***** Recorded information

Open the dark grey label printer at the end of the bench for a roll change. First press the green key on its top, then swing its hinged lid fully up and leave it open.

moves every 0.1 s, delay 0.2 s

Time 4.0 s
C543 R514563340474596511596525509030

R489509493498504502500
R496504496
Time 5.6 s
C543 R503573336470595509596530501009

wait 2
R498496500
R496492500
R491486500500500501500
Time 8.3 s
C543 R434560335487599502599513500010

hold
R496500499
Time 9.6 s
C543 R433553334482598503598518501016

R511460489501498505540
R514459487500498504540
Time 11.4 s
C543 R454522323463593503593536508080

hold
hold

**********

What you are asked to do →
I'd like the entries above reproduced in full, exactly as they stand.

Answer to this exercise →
Open the dark grey label printer at the end of the bench for a roll change. First press the green key on its top, then swing its hinged lid fully up and leave it open.

moves every 0.1 s, delay 0.2 s

Time 4.0 s
C543 R514563340474596511596525509030

R489509493498504502500
R496504496
Time 5.6 s
C543 R503573336470595509596530501009

wait 2
R498496500
R496492500
R491486500500500501500
Time 8.3 s
C543 R434560335487599502599513500010

hold
R496500499
Time 9.6 s
C543 R433553334482598503598518501016

R511460489501498505540
R514459487500498504540
Time 11.4 s
C543 R454522323463593503593536508080

hold
hold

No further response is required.